You're probably better off writing the transformation you want manually, but in the spirit of finding something the optimizer can just about do for you with minimal changes:
SELECT TOP (30)
CN.[Date]
FROM dbo.CustomerNote AS CN
WHERE
CN.CustomerID IN (SELECT 1 UNION SELECT 5)
ORDER BY
CN.[Date] DESC;
Yes, it would be nice if the optimizer explored this sort of option for you without changing syntax.
Example table and data
CREATE TABLE dbo.CustomerNote
(
CustomerID integer NOT NULL,
[Date] datetime NOT NULL
);
WITH
N (n) AS
(
SELECT
SV.number
FROM master.dbo.spt_values AS SV
WHERE
SV.[type] = N'P'
AND SV.number >= 1
)
INSERT dbo.CustomerNote
WITH (TABLOCKX)
(
CustomerID,
[Date]
)
SELECT
C.n,
DATEADD
(
MINUTE,
-D.n * RAND(CHECKSUM(NEWID())) * 1000,
GETDATE()
)
FROM N AS C
CROSS JOIN N AS D
WHERE
C.n BETWEEN 1 AND 9;
CREATE NONCLUSTERED INDEX
[IX dbo.CustomerNote CustomerID, Date-]
ON dbo.CustomerNote
(CustomerID, [Date] DESC);
That loads 2047 randomish date values for ten different customers:
SELECT CN.CustomerID, NumRows = COUNT_BIG(*)

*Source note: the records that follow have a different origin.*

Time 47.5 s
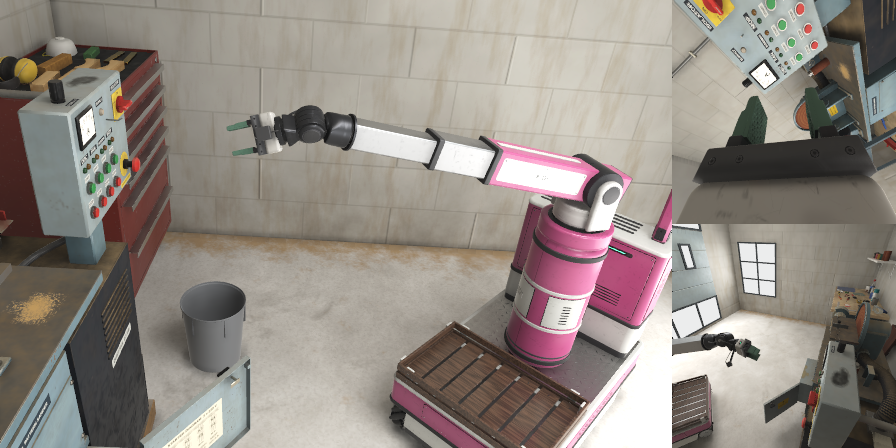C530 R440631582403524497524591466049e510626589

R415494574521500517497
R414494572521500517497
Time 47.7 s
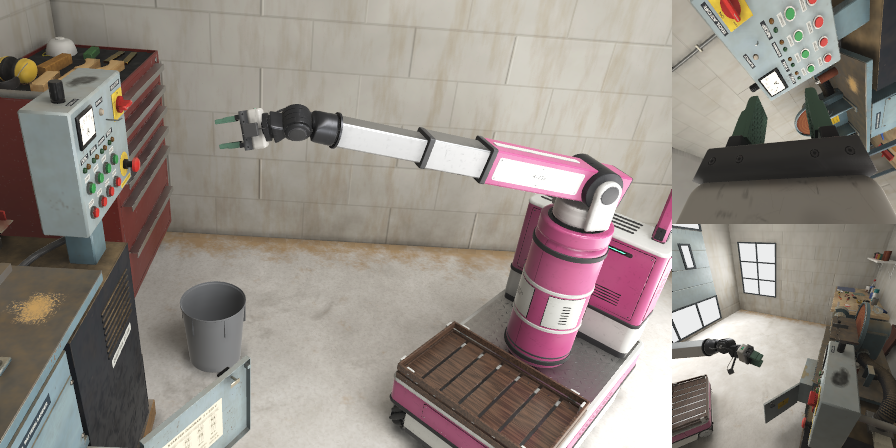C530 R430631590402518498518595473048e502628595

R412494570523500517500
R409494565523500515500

FROM dbo.CustomerNote AS CN
GROUP BY CN.CustomerID
ORDER BY CN.CustomerID;
CustomerID |
NumRows |
1 |
2047 |
2 |
2047 |
3 |
2047 |
4 |
2047 |
5 |
2047 |
6 |
2047 |
7 |
2047 |
8 |
2047 |
9 |
2047 |
Running the solution code produces a post-execution plan where 14 rows are read from an ordered index seek for customer 1 and 17 rows from a similar seek for customer 5:
db<>fiddle demo
The plan does not read all 2047 rows for each customer.

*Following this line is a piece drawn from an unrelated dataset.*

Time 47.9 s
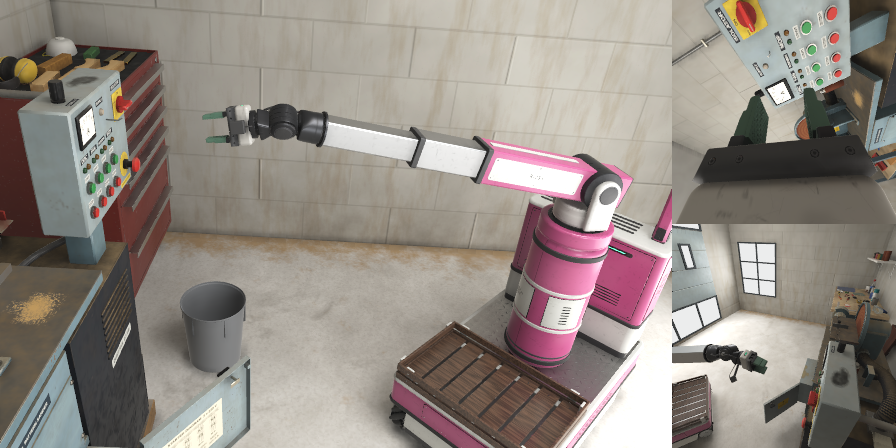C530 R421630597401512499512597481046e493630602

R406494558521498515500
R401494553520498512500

Note also this solution does not require a sort operator.
The solution is quite general, though there are some sorting conditions to meet for the Merge Concatenation.
If you want to project a different column, that column would need to be part of the index key (not as an include) to meet the sorting requirement; or you could fetch only a key for the table and look up the extra column(s) as a separate step after finding the required small number of keys.